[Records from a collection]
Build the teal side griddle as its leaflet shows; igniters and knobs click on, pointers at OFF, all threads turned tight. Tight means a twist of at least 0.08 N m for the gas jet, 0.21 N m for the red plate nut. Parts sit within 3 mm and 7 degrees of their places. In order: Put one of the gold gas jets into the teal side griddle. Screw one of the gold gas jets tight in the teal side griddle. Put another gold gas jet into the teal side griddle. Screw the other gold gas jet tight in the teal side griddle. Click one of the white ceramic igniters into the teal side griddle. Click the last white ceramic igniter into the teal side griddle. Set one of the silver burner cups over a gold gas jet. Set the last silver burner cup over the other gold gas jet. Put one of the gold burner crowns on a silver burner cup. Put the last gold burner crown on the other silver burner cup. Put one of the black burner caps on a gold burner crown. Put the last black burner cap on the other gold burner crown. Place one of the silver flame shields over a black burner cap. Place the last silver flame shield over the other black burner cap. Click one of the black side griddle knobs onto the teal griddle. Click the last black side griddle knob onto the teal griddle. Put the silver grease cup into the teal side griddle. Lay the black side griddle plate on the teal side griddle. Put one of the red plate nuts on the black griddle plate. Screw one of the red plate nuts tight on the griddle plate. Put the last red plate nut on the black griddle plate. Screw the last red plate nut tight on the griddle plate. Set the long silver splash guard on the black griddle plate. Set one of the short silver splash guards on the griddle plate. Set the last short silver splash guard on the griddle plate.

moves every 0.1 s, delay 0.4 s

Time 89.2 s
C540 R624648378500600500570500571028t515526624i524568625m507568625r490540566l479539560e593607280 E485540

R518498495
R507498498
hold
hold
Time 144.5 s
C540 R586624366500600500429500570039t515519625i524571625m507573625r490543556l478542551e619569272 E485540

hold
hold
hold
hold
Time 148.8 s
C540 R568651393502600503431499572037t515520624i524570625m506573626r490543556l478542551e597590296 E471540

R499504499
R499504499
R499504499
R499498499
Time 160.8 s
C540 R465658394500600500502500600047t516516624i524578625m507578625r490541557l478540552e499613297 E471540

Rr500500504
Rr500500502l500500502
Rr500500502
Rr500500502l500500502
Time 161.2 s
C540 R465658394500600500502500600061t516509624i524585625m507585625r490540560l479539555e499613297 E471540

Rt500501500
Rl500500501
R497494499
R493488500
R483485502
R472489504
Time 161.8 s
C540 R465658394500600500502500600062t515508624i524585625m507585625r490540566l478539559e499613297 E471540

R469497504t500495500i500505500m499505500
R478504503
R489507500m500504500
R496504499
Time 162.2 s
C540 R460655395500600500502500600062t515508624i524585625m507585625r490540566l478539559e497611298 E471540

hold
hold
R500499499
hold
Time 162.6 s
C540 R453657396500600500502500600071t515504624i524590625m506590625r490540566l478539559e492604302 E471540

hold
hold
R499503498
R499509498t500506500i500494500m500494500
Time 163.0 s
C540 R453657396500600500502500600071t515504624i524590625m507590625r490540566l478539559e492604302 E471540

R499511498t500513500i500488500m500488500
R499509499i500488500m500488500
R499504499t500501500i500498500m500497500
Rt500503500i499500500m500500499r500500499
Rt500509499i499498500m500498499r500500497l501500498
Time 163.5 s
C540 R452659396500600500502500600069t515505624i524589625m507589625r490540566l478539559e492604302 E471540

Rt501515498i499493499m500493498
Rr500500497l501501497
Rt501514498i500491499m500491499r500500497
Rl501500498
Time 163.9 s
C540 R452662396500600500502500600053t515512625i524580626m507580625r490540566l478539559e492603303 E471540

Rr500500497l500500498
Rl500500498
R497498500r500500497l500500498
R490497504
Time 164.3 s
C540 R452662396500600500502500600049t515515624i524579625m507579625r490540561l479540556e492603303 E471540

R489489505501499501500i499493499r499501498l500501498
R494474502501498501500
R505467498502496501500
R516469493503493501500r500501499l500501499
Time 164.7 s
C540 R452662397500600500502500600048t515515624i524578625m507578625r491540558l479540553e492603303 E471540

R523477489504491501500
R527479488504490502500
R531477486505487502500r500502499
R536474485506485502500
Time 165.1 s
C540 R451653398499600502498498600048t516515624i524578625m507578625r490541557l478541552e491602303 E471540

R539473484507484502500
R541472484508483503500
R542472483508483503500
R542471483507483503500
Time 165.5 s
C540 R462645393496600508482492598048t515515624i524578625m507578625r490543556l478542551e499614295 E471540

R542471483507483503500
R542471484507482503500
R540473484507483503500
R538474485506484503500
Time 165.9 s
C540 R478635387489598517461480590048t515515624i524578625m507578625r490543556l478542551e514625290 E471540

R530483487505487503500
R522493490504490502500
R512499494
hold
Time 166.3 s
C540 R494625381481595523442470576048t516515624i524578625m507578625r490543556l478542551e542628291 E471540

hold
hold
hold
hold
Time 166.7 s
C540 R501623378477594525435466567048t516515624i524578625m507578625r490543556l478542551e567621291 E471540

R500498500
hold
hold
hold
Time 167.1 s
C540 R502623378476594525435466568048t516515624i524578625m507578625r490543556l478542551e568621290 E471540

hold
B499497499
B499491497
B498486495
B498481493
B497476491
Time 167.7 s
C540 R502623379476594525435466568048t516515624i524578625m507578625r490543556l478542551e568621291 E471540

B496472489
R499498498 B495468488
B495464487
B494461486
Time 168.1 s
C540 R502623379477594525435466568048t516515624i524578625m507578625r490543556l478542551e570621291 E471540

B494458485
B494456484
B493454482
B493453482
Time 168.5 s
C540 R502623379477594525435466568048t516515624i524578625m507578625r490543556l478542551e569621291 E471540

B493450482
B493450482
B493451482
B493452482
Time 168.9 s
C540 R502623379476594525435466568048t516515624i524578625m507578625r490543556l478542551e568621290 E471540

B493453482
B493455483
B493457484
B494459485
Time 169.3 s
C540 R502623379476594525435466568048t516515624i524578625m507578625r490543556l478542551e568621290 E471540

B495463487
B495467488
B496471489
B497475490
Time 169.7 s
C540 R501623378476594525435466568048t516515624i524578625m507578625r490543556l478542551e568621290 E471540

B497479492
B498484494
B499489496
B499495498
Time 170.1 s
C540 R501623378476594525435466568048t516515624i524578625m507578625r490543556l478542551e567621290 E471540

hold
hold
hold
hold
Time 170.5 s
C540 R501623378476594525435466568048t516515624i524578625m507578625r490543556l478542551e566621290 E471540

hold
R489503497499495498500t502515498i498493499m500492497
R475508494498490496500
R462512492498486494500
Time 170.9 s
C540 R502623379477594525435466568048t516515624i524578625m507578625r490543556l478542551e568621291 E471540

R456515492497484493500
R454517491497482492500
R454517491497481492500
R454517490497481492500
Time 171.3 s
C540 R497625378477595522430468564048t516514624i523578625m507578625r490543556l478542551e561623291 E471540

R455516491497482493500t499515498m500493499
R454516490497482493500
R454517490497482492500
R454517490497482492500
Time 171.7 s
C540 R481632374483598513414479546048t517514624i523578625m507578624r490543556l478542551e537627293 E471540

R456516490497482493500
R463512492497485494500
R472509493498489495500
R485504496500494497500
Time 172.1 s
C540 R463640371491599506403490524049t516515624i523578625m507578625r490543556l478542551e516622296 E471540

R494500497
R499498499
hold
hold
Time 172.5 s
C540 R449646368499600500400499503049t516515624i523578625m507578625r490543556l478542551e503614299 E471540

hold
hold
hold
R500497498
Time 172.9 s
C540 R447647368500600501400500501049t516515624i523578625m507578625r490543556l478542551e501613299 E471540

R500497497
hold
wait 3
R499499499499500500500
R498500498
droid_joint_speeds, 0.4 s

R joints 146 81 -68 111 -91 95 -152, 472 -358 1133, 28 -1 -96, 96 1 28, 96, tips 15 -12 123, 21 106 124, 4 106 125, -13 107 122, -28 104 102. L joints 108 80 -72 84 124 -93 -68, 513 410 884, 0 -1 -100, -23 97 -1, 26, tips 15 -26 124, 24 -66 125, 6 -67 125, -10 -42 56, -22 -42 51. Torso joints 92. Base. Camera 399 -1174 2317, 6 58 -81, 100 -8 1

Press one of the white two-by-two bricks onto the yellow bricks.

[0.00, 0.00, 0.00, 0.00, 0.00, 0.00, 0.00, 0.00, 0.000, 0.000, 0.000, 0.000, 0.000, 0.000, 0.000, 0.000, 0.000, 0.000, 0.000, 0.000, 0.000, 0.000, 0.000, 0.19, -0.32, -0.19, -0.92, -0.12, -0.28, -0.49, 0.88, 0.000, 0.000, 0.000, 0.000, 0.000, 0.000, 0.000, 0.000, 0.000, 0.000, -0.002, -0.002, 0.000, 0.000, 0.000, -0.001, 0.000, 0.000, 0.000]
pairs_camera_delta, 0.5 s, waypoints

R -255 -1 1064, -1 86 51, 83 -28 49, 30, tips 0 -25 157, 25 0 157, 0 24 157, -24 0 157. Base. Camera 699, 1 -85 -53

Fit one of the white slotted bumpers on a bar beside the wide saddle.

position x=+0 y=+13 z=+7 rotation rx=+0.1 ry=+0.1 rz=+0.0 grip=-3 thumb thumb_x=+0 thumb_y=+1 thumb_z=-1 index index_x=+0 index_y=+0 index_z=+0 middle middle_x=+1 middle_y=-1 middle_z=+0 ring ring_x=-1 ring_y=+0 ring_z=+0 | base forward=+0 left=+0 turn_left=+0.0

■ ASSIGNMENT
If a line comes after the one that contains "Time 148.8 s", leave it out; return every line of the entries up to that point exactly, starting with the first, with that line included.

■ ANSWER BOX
Build the teal side griddle as its leaflet shows; igniters and knobs click on, pointers at OFF, all threads turned tight. Tight means a twist of at least 0.08 N m for the gas jet, 0.21 N m for the red plate nut. Parts sit within 3 mm and 7 degrees of their places. In order: Put one of the gold gas jets into the teal side griddle. Screw one of the gold gas jets tight in the teal side griddle. Put another gold gas jet into the teal side griddle. Screw the other gold gas jet tight in the teal side griddle. Click one of the white ceramic igniters into the teal side griddle. Click the last white ceramic igniter into the teal side griddle. Set one of the silver burner cups over a gold gas jet. Set the last silver burner cup over the other gold gas jet. Put one of the gold burner crowns on a silver burner cup. Put the last gold burner crown on the other silver burner cup. Put one of the black burner caps on a gold burner crown. Put the last black burner cap on the other gold burner crown. Place one of the silver flame shields over a black burner cap. Place the last silver flame shield over the other black burner cap. Click one of the black side griddle knobs onto the teal griddle. Click the last black side griddle knob onto the teal griddle. Put the silver grease cup into the teal side griddle. Lay the black side griddle plate on the teal side griddle. Put one of the red plate nuts on the black griddle plate. Screw one of the red plate nuts tight on the griddle plate. Put the last red plate nut on the black griddle plate. Screw the last red plate nut tight on the griddle plate. Set the long silver splash guard on the black griddle plate. Set one of the short silver splash guards on the griddle plate. Set the last short silver splash guard on the griddle plate.

moves every 0.1 s, delay 0.4 s

Time 89.2 s
C540 R624648378500600500570500571028t515526624i524568625m507568625r490540566l479539560e593607280 E485540

R518498495
R507498498
hold
hold
Time 144.5 s
C540 R586624366500600500429500570039t515519625i524571625m507573625r490543556l478542551e619569272 E485540

hold
hold
hold
hold
Time 148.8 s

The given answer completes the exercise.